Il se pencha un peu plus vers l’avant, comme s’il voulait s’assurer qu’on l’entende bien.
— On ne nous écoute pas, enfin je crois, alors j’ai une question qui me préoccupe plus que d’épiloguer sur un tournevis ou une pipe : est-ce qu’on vous a enfermés, vous aussi ? Est-ce que votre porte est dépourvue de poignée intérieure ?
Il lâcha le bouton « ON ». Il attendit une dizaine de secondes, jusqu’à ce que le voyant lumineux repasse au rouge. Une voix grave, masculine, retentit.
— Je m’appelle Mario, je suis professeur d’italien. Et mon objet, c’est un petit cygne noir en verre. Il doit mesurer, je ne sais pas… cinq centimètres de long, sur trois de haut. Cet objet, il me fait tout de suite penser au chant du cygne. Il y a une légende, qui raconte que le cygne, connu pour son chant particulièrement discordant, crée juste avant de mourir une musique très mélodieuse. Un son inédit, touchant et merveilleux…
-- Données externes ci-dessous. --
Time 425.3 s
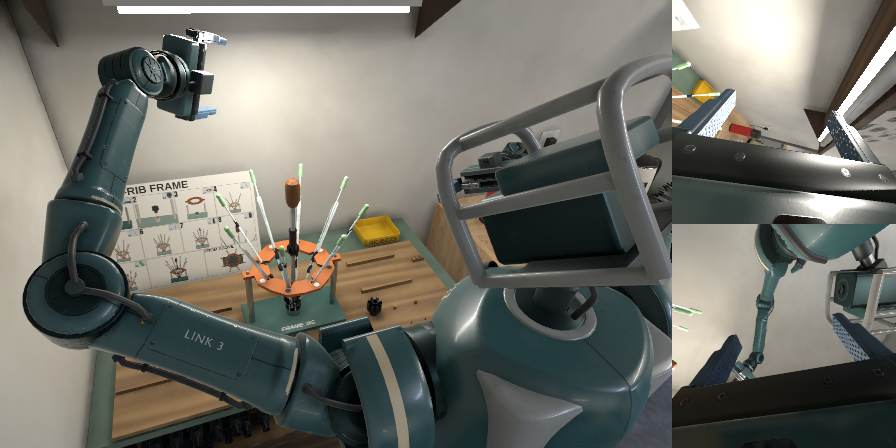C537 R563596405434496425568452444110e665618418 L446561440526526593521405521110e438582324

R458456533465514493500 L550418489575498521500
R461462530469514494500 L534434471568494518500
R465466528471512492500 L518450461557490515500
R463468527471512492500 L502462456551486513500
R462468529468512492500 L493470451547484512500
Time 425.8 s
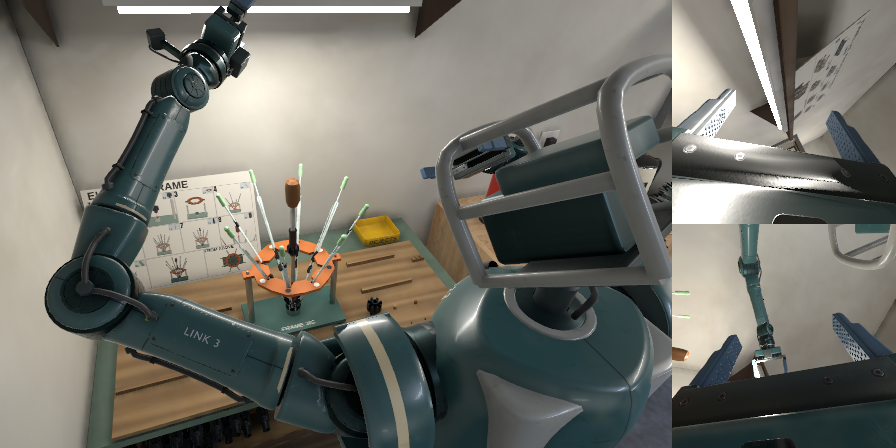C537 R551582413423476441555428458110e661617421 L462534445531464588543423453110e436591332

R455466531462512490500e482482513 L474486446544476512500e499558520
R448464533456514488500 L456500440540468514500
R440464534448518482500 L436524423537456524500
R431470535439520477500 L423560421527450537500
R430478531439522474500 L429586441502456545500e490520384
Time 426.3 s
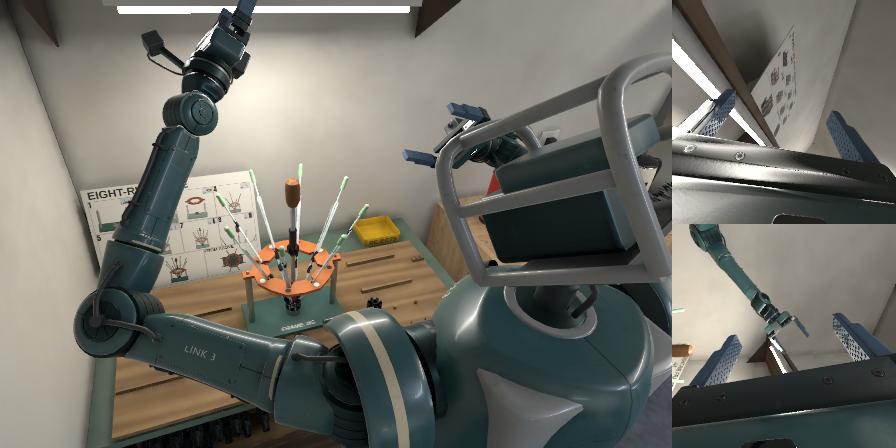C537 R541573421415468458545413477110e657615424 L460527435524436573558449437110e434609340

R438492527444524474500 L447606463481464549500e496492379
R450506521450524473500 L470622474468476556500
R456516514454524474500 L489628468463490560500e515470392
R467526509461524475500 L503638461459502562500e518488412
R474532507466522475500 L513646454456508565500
Ilan se redressa d’un coup. Le cygne suivait son chemin entre ces murs. La voix continuait à retentir dans les haut-parleurs.
— … La mort, c’est triste, c’est terrible, ça fiche les jetons comme c’est pas possible. J’y pense souvent, vous savez, parce que j’ai des crises d’épilepsie, surtout en situation de stress. Je ne savais pas qu’on… (il toussa) qu’on allait nous faire patienter ici, dans une pièce minuscule sans poignée. C’est bizarre, c’est oppressant. Un jour, une crise violente m’a plongé dans le coma. Ça a duré cinq jours. C’est difficile pour moi de vous expliquer là, en quelques mots, ce que j’ai pu ressentir pendant cette période. J’étais à la fois…
Sa voix dérailla de nouveau, plus gravement cette fois. Ilan fronça les sourcils. Ça semblait sérieux.
— … Excusez-moi. J’étais à la fois mort et vivant. Il y avait cette lumière au début, très vive. C’est pas de la connerie. Je… Est-ce qu’on pourrait m’apporter un verre d’eau ? S’il vous plaît ?
Le type respirait de plus en plus difficilement. Ilan appuya sur le bouton du micro, mais le voyant restait rouge, ce qui indiquait que ce Mario continuait à maintenir le sien enfoncé.
— … S’il vous plaît, fit la voix. De l’eau.
Des gargouillis à présent. Un bruit de chute.
Ilan se redressa, les mains sur la tête. Qu’est-ce que c’était que ce cirque ?
À l’autre bout de la ligne, plus rien.
Ilan revint vers sa table et tapa du poing sur son bouton : vert.
— Quelqu’un sait ce qui se passe ? cracha-t-il.
Il relâcha le bouton. Pas de réponse.
— Est-ce que quelqu’un nous écoute et peut faire quelque chose ? Vous ne voyez pas qu’il y a un problème ?
Ilan serra les poings devant le silence des haut-parleurs. Il se rappelait que l’expérimentateur avait annoncé qu’il n’écoutait pas la conversation. Il poussa sa chaise violemment vers l’arrière. Peut-être cela faisait-il partie de l’expérience et n’était que de la fiction ?
Ou peut-être pas.
Il cogna contre la porte en criant.
— Oh ! Il y a un problème ! S’il vous plaît !
Ilan se rendit compte que la porte était plus épaisse, plus solide qu’il ne le pensait. C’était insonorisé. Il observa l’endroit où aurait dû se situer la poignée. À la place, se trouvait un petit disque en plastique blanc, avec une fente. En tournant le disque, cela actionnerait sans doute le pêne et permettrait l’ouverture.
Évidemment…
Malgré la tension, le stress, tout s’interconnecta soudain dans son esprit. Ilan se rua vers la boîte transparente qui contenait le tournevis au manche orange. Le poing roulé dans son écharpe, il cogna, brisant la vitre, puis passa la main pour récupérer l’objet. Il se blessa à un morceau tranchant au niveau de la paume, le verre s’empourpra légèrement.